13.Bölüm: "Korku"

199 37 30
                                    

Bir bölüm daha çok geç geldi biliyorum. Ama benimde bildiğiniz üzere bir hayatım var ve bir takım sorunlarım olabiliyor. Vaktim olmuyor pek ne yazık ki. Bu yüzden çok geç yazıyorum ama eminim bu bölümle sizi biraz tatmin ede bilirim. Oy ve yorum yapmadan geçmeyin lütfen, iyi okumalar...❤

Aynanın karşısına geçerek tişhörtümü havaya kaldırdım. Geçmiş olan yaralarıma göz attım; sadece ince bir çizgi kalmıştı geriye. Eskisi gibi değildim artık; bedenim, yüzüm, gözlerim. Bir haylice kilo da almıştım. Yanaklarım dolmuş, göz altımdaki o ilk günkü mor halkalar yok olmuştu. Gözlerimin içi parlıyordu, mutluydum..

"Göbeğim çıkmış."dedim mırıldanarak.

"Bence gayet iyisin." Arkadan gelen sesle irkilmiştim.

"Korkma." Dedi Savaş.

"Boşluğuma geldi bi an." Dedim küçük bir tebessümle.

"Olur öyle şeyler."Dedi gülümseyerek. "Geçen günki gibi dışarıya çıkalım ister misin?"

"Kar topu oynayacaksak olur." Dedim gülerek.

"Olur, hazırlan gel."Dedi kıkırdayarak, hoşuna gitmiş olmalıydı.

Hızlı bir şekilde hazırlanarak salona indim.
"Savaş?" Diye seslendim. Bir kaç saniye bekledim, ses yoktu. Soğuk havanın içeriye dolduğunu hissettim, titremiştim.

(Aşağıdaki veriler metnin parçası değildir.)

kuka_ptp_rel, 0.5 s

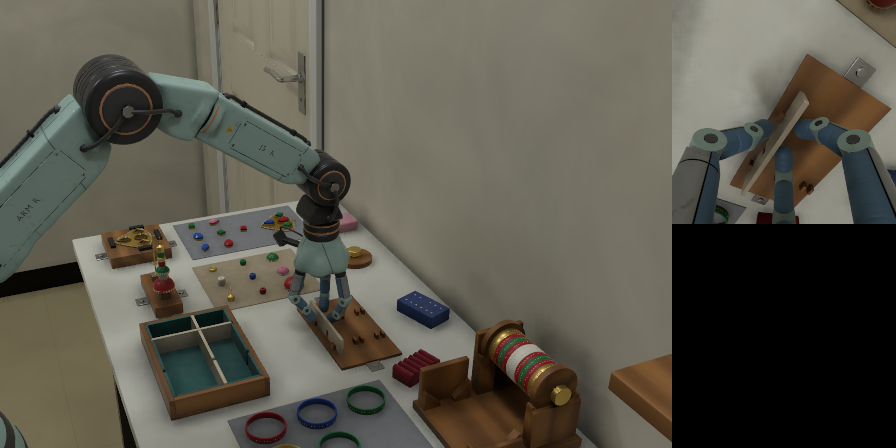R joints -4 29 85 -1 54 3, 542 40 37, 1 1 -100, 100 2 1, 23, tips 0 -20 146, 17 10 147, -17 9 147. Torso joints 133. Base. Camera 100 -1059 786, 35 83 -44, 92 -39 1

Dış kapının açık olduğunu fark ettim. Dışarıya çıkarak Savaş'ın arabada olduğunu fark ettim. Hızlı bir şekilde kapıyı çekerek merdivenlerden aşağıya indim. Arabaya doğru küçük adımlarla ilerledim. Arabanın kapısını açar açmaz sıcak hava yüzüme temas etti ve gıdıklandığımı hissettim. Ön koltuğa oturarak kapıyı örttüm.

Savaş bana dönerek, "Nereye gidelim istersin?" Diye bir soru yöneltti.

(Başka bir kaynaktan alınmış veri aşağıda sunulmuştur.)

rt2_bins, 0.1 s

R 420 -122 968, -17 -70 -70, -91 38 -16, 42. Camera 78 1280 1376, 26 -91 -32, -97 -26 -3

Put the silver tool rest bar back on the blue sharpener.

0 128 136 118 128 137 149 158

"Senin olduğun her yer güzel bana."dedim kemerimi takarak. Bir an duraksayıp başımı kaldırıp Savaş'a baktım. Ne demiştim ben az önce? Savaş'ın bana pişkin pişkin sırıtığını gördüm.

"Öyle mi?"Dedi, hala sırıtıyordu. "Peki o zaman." Diyerek arabayı çalıştırdı.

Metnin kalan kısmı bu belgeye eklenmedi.